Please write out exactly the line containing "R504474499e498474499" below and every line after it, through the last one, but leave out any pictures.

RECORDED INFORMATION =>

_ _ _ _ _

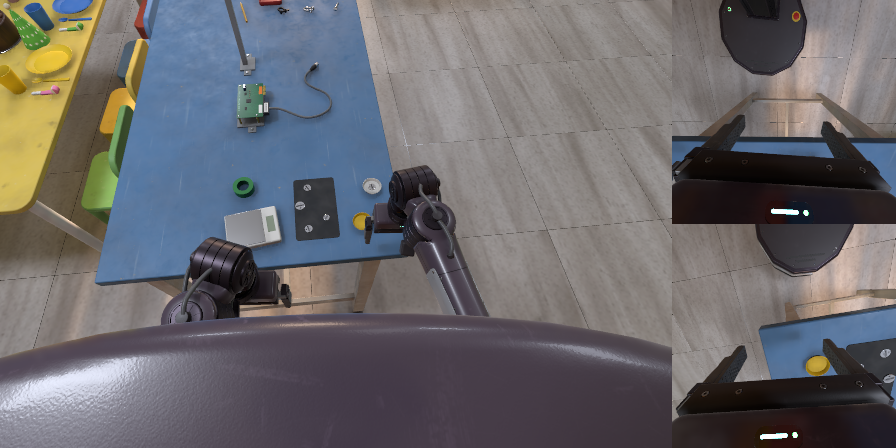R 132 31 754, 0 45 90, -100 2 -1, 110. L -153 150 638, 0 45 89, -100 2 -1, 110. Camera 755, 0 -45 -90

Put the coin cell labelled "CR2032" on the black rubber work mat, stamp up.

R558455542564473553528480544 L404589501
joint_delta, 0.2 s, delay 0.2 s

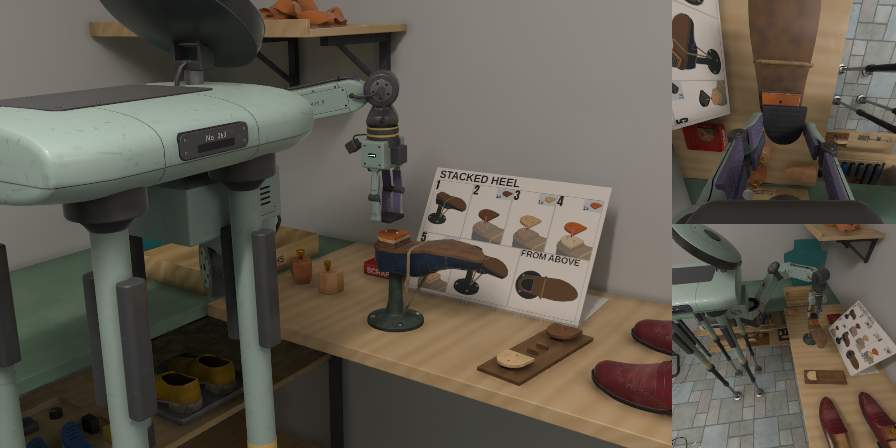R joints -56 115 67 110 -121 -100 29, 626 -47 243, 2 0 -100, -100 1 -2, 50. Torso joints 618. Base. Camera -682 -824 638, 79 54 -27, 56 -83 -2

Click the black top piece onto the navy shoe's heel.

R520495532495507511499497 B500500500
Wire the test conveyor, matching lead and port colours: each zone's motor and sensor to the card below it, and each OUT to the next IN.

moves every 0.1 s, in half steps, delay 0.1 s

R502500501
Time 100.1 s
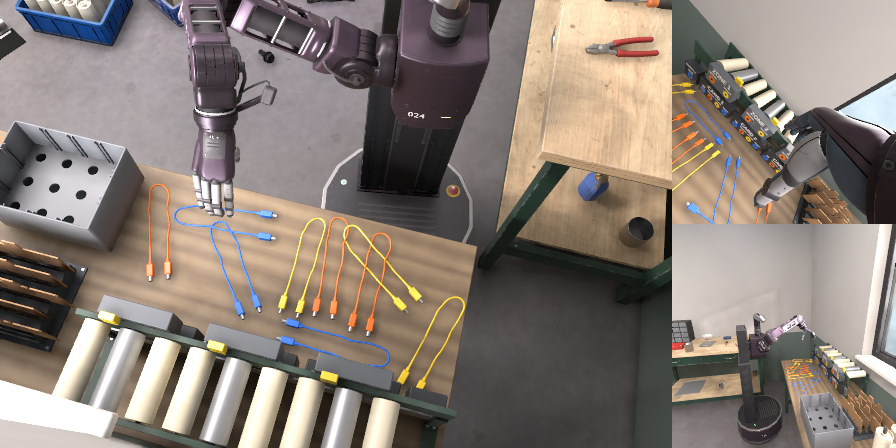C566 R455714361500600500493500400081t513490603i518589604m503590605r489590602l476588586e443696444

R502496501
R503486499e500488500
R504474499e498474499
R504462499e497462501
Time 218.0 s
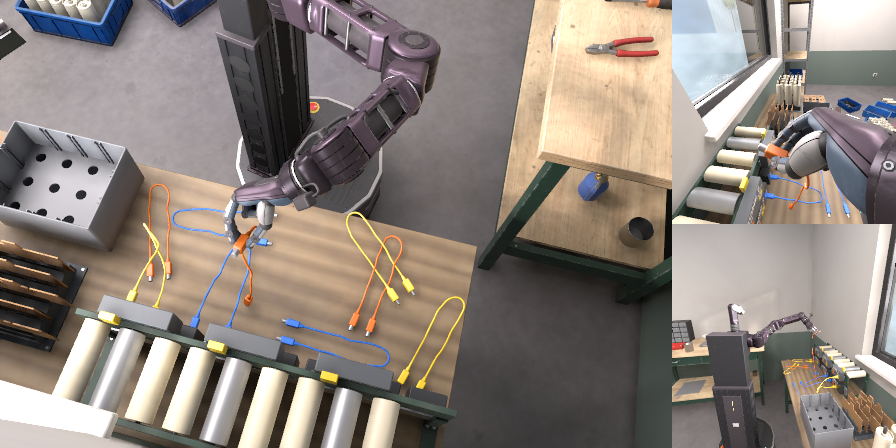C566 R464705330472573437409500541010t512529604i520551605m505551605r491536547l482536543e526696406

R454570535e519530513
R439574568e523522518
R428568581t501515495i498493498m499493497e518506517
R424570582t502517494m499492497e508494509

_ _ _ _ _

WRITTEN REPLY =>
R504474499e498474499
R504462499e497462501
Time 218.0 s
C566 R464705330472573437409500541010t512529604i520551605m505551605r491536547l482536543e526696406

R454570535e519530513
R439574568e523522518
R428568581t501515495i498493498m499493497e518506517
R424570582t502517494m499492497e508494509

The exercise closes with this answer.